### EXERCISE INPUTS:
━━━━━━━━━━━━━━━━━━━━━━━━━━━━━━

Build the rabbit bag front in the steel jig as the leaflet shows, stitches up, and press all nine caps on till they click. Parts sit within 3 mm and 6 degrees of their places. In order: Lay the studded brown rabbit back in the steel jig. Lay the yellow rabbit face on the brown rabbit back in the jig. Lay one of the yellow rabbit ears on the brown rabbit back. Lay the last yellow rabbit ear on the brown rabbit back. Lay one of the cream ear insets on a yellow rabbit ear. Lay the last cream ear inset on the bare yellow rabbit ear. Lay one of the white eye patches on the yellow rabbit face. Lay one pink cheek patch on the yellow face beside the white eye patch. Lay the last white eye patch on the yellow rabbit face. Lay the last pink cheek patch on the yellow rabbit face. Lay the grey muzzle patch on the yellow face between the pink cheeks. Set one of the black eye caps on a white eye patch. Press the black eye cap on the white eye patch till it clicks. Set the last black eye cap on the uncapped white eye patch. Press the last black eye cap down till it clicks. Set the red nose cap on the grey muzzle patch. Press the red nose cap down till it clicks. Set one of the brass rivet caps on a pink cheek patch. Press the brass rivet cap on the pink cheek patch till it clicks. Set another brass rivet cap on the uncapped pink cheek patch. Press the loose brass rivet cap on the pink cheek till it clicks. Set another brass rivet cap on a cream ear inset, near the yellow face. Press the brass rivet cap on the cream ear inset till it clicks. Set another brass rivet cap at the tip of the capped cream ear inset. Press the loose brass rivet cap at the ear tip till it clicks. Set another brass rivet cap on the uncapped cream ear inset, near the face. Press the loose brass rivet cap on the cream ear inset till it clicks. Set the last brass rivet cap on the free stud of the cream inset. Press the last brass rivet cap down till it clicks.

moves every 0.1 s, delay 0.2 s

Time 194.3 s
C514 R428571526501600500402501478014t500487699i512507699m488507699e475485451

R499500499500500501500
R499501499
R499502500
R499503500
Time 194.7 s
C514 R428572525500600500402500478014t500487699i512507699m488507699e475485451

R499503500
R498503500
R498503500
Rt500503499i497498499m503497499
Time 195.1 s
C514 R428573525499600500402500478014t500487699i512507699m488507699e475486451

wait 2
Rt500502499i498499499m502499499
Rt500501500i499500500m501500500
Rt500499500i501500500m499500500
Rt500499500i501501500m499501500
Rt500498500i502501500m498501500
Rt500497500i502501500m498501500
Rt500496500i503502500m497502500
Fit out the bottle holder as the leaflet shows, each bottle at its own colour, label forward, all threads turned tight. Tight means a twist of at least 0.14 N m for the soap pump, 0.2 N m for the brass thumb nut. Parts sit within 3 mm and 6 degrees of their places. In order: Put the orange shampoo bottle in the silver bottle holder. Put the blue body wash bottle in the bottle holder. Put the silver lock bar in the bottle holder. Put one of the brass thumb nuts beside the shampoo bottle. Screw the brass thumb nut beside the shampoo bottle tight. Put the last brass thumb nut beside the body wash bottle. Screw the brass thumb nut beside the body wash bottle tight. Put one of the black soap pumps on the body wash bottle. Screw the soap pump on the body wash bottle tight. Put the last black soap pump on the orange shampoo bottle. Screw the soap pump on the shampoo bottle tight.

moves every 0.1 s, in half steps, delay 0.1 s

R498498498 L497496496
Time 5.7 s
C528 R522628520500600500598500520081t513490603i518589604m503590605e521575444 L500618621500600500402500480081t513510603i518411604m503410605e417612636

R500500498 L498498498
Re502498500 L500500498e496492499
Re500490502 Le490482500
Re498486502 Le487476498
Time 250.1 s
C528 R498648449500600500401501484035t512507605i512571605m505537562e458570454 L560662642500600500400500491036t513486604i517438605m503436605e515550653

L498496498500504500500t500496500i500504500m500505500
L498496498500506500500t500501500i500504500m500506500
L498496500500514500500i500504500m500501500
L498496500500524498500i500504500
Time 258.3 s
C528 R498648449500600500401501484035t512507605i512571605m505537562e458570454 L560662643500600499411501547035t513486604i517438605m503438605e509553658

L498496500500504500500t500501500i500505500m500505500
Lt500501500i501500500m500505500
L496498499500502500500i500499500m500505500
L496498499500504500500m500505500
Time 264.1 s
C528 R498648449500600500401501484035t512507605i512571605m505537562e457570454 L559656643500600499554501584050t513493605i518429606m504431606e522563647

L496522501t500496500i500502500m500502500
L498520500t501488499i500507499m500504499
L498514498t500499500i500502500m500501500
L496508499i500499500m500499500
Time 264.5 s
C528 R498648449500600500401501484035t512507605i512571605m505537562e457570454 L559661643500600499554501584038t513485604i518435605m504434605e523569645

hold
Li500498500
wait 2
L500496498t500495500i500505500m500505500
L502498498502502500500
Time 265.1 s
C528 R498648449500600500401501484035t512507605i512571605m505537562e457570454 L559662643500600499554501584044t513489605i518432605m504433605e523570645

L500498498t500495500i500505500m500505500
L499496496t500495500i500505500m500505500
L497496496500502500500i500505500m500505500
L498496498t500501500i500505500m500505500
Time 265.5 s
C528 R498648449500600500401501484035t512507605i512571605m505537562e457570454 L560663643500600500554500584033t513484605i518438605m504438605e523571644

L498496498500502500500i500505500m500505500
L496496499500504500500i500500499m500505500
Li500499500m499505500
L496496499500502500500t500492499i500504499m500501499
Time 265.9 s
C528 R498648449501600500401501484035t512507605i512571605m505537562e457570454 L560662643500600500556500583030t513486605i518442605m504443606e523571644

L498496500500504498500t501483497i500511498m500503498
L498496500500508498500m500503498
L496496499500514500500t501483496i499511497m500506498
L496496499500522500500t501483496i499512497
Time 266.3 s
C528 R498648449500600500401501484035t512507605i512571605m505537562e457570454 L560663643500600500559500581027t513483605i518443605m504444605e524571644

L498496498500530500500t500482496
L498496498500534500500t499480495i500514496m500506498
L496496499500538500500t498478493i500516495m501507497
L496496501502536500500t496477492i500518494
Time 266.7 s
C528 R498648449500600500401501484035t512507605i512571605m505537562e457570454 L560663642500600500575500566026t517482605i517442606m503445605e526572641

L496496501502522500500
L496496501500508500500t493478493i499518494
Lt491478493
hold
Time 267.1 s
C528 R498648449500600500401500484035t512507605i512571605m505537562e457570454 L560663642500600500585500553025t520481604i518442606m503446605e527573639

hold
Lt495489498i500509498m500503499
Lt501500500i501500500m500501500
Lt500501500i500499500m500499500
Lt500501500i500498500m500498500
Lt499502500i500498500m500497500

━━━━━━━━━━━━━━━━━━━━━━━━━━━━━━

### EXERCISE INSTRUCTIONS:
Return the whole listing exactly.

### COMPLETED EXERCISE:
Build the rabbit bag front in the steel jig as the leaflet shows, stitches up, and press all nine caps on till they click. Parts sit within 3 mm and 6 degrees of their places. In order: Lay the studded brown rabbit back in the steel jig. Lay the yellow rabbit face on the brown rabbit back in the jig. Lay one of the yellow rabbit ears on the brown rabbit back. Lay the last yellow rabbit ear on the brown rabbit back. Lay one of the cream ear insets on a yellow rabbit ear. Lay the last cream ear inset on the bare yellow rabbit ear. Lay one of the white eye patches on the yellow rabbit face. Lay one pink cheek patch on the yellow face beside the white eye patch. Lay the last white eye patch on the yellow rabbit face. Lay the last pink cheek patch on the yellow rabbit face. Lay the grey muzzle patch on the yellow face between the pink cheeks. Set one of the black eye caps on a white eye patch. Press the black eye cap on the white eye patch till it clicks. Set the last black eye cap on the uncapped white eye patch. Press the last black eye cap down till it clicks. Set the red nose cap on the grey muzzle patch. Press the red nose cap down till it clicks. Set one of the brass rivet caps on a pink cheek patch. Press the brass rivet cap on the pink cheek patch till it clicks. Set another brass rivet cap on the uncapped pink cheek patch. Press the loose brass rivet cap on the pink cheek till it clicks. Set another brass rivet cap on a cream ear inset, near the yellow face. Press the brass rivet cap on the cream ear inset till it clicks. Set another brass rivet cap at the tip of the capped cream ear inset. Press the loose brass rivet cap at the ear tip till it clicks. Set another brass rivet cap on the uncapped cream ear inset, near the face. Press the loose brass rivet cap on the cream ear inset till it clicks. Set the last brass rivet cap on the free stud of the cream inset. Press the last brass rivet cap down till it clicks.

moves every 0.1 s, delay 0.2 s

Time 194.3 s
C514 R428571526501600500402501478014t500487699i512507699m488507699e475485451

R499500499500500501500
R499501499
R499502500
R499503500
Time 194.7 s
C514 R428572525500600500402500478014t500487699i512507699m488507699e475485451

R499503500
R498503500
R498503500
Rt500503499i497498499m503497499
Time 195.1 s
C514 R428573525499600500402500478014t500487699i512507699m488507699e475486451

wait 2
Rt500502499i498499499m502499499
Rt500501500i499500500m501500500
Rt500499500i501500500m499500500
Rt500499500i501501500m499501500
Rt500498500i502501500m498501500
Rt500497500i502501500m498501500
Rt500496500i503502500m497502500
Fit out the bottle holder as the leaflet shows, each bottle at its own colour, label forward, all threads turned tight. Tight means a twist of at least 0.14 N m for the soap pump, 0.2 N m for the brass thumb nut. Parts sit within 3 mm and 6 degrees of their places. In order: Put the orange shampoo bottle in the silver bottle holder. Put the blue body wash bottle in the bottle holder. Put the silver lock bar in the bottle holder. Put one of the brass thumb nuts beside the shampoo bottle. Screw the brass thumb nut beside the shampoo bottle tight. Put the last brass thumb nut beside the body wash bottle. Screw the brass thumb nut beside the body wash bottle tight. Put one of the black soap pumps on the body wash bottle. Screw the soap pump on the body wash bottle tight. Put the last black soap pump on the orange shampoo bottle. Screw the soap pump on the shampoo bottle tight.

moves every 0.1 s, in half steps, delay 0.1 s

R498498498 L497496496
Time 5.7 s
C528 R522628520500600500598500520081t513490603i518589604m503590605e521575444 L500618621500600500402500480081t513510603i518411604m503410605e417612636

R500500498 L498498498
Re502498500 L500500498e496492499
Re500490502 Le490482500
Re498486502 Le487476498
Time 250.1 s
C528 R498648449500600500401501484035t512507605i512571605m505537562e458570454 L560662642500600500400500491036t513486604i517438605m503436605e515550653

L498496498500504500500t500496500i500504500m500505500
L498496498500506500500t500501500i500504500m500506500
L498496500500514500500i500504500m500501500
L498496500500524498500i500504500
Time 258.3 s
C528 R498648449500600500401501484035t512507605i512571605m505537562e458570454 L560662643500600499411501547035t513486604i517438605m503438605e509553658

L498496500500504500500t500501500i500505500m500505500
Lt500501500i501500500m500505500
L496498499500502500500i500499500m500505500
L496498499500504500500m500505500
Time 264.1 s
C528 R498648449500600500401501484035t512507605i512571605m505537562e457570454 L559656643500600499554501584050t513493605i518429606m504431606e522563647

L496522501t500496500i500502500m500502500
L498520500t501488499i500507499m500504499
L498514498t500499500i500502500m500501500
L496508499i500499500m500499500
Time 264.5 s
C528 R498648449500600500401501484035t512507605i512571605m505537562e457570454 L559661643500600499554501584038t513485604i518435605m504434605e523569645

hold
Li500498500
wait 2
L500496498t500495500i500505500m500505500
L502498498502502500500
Time 265.1 s
C528 R498648449500600500401501484035t512507605i512571605m505537562e457570454 L559662643500600499554501584044t513489605i518432605m504433605e523570645

L500498498t500495500i500505500m500505500
L499496496t500495500i500505500m500505500
L497496496500502500500i500505500m500505500
L498496498t500501500i500505500m500505500
Time 265.5 s
C528 R498648449500600500401501484035t512507605i512571605m505537562e457570454 L560663643500600500554500584033t513484605i518438605m504438605e523571644

L498496498500502500500i500505500m500505500
L496496499500504500500i500500499m500505500
Li500499500m499505500
L496496499500502500500t500492499i500504499m500501499
Time 265.9 s
C528 R498648449501600500401501484035t512507605i512571605m505537562e457570454 L560662643500600500556500583030t513486605i518442605m504443606e523571644

L498496500500504498500t501483497i500511498m500503498
L498496500500508498500m500503498
L496496499500514500500t501483496i499511497m500506498
L496496499500522500500t501483496i499512497
Time 266.3 s
C528 R498648449500600500401501484035t512507605i512571605m505537562e457570454 L560663643500600500559500581027t513483605i518443605m504444605e524571644

L498496498500530500500t500482496
L498496498500534500500t499480495i500514496m500506498
L496496499500538500500t498478493i500516495m501507497
L496496501502536500500t496477492i500518494
Time 266.7 s
C528 R498648449500600500401501484035t512507605i512571605m505537562e457570454 L560663642500600500575500566026t517482605i517442606m503445605e526572641

L496496501502522500500
L496496501500508500500t493478493i499518494
Lt491478493
hold
Time 267.1 s
C528 R498648449500600500401500484035t512507605i512571605m505537562e457570454 L560663642500600500585500553025t520481604i518442606m503446605e527573639

hold
Lt495489498i500509498m500503499
Lt501500500i501500500m500501500
Lt500501500i500499500m500499500
Lt500501500i500498500m500498500
Lt499502500i500498500m500497500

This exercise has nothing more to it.